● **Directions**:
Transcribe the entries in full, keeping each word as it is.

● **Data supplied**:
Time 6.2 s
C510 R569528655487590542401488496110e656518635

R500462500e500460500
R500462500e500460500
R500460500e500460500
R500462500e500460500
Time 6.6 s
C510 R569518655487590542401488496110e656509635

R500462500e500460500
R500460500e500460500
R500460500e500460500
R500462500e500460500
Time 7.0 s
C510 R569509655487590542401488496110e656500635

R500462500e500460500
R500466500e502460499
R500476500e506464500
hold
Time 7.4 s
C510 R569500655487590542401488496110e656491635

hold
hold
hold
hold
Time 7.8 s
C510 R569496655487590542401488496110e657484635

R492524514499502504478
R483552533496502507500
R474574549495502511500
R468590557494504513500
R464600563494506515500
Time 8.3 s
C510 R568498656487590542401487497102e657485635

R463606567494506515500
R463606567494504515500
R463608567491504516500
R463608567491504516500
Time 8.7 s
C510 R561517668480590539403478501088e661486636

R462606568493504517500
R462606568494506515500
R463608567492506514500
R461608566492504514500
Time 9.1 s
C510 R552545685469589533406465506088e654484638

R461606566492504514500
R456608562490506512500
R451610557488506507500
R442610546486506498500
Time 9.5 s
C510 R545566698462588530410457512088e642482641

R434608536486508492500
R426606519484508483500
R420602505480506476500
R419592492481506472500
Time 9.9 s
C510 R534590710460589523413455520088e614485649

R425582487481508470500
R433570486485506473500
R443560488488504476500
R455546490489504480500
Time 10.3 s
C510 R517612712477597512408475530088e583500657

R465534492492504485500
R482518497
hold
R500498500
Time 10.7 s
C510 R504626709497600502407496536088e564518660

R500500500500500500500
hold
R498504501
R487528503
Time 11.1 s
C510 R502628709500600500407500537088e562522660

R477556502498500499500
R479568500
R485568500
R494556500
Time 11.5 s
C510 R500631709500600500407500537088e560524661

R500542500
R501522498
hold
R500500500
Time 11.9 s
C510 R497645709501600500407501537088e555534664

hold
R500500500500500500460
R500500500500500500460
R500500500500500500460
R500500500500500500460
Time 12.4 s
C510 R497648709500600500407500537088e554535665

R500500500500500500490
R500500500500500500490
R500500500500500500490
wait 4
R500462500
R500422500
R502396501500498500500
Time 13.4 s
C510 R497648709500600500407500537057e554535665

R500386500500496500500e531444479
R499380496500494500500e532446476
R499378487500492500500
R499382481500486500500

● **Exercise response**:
Time 6.2 s
C510 R569528655487590542401488496110e656518635

R500462500e500460500
R500462500e500460500
R500460500e500460500
R500462500e500460500
Time 6.6 s
C510 R569518655487590542401488496110e656509635

R500462500e500460500
R500460500e500460500
R500460500e500460500
R500462500e500460500
Time 7.0 s
C510 R569509655487590542401488496110e656500635

R500462500e500460500
R500466500e502460499
R500476500e506464500
hold
Time 7.4 s
C510 R569500655487590542401488496110e656491635

hold
hold
hold
hold
Time 7.8 s
C510 R569496655487590542401488496110e657484635

R492524514499502504478
R483552533496502507500
R474574549495502511500
R468590557494504513500
R464600563494506515500
Time 8.3 s
C510 R568498656487590542401487497102e657485635

R463606567494506515500
R463606567494504515500
R463608567491504516500
R463608567491504516500
Time 8.7 s
C510 R561517668480590539403478501088e661486636

R462606568493504517500
R462606568494506515500
R463608567492506514500
R461608566492504514500
Time 9.1 s
C510 R552545685469589533406465506088e654484638

R461606566492504514500
R456608562490506512500
R451610557488506507500
R442610546486506498500
Time 9.5 s
C510 R545566698462588530410457512088e642482641

R434608536486508492500
R426606519484508483500
R420602505480506476500
R419592492481506472500
Time 9.9 s
C510 R534590710460589523413455520088e614485649

R425582487481508470500
R433570486485506473500
R443560488488504476500
R455546490489504480500
Time 10.3 s
C510 R517612712477597512408475530088e583500657

R465534492492504485500
R482518497
hold
R500498500
Time 10.7 s
C510 R504626709497600502407496536088e564518660

R500500500500500500500
hold
R498504501
R487528503
Time 11.1 s
C510 R502628709500600500407500537088e562522660

R477556502498500499500
R479568500
R485568500
R494556500
Time 11.5 s
C510 R500631709500600500407500537088e560524661

R500542500
R501522498
hold
R500500500
Time 11.9 s
C510 R497645709501600500407501537088e555534664

hold
R500500500500500500460
R500500500500500500460
R500500500500500500460
R500500500500500500460
Time 12.4 s
C510 R497648709500600500407500537088e554535665

R500500500500500500490
R500500500500500500490
R500500500500500500490
wait 4
R500462500
R500422500
R502396501500498500500
Time 13.4 s
C510 R497648709500600500407500537057e554535665

R500386500500496500500e531444479
R499380496500494500500e532446476
R499378487500492500500
R499382481500486500500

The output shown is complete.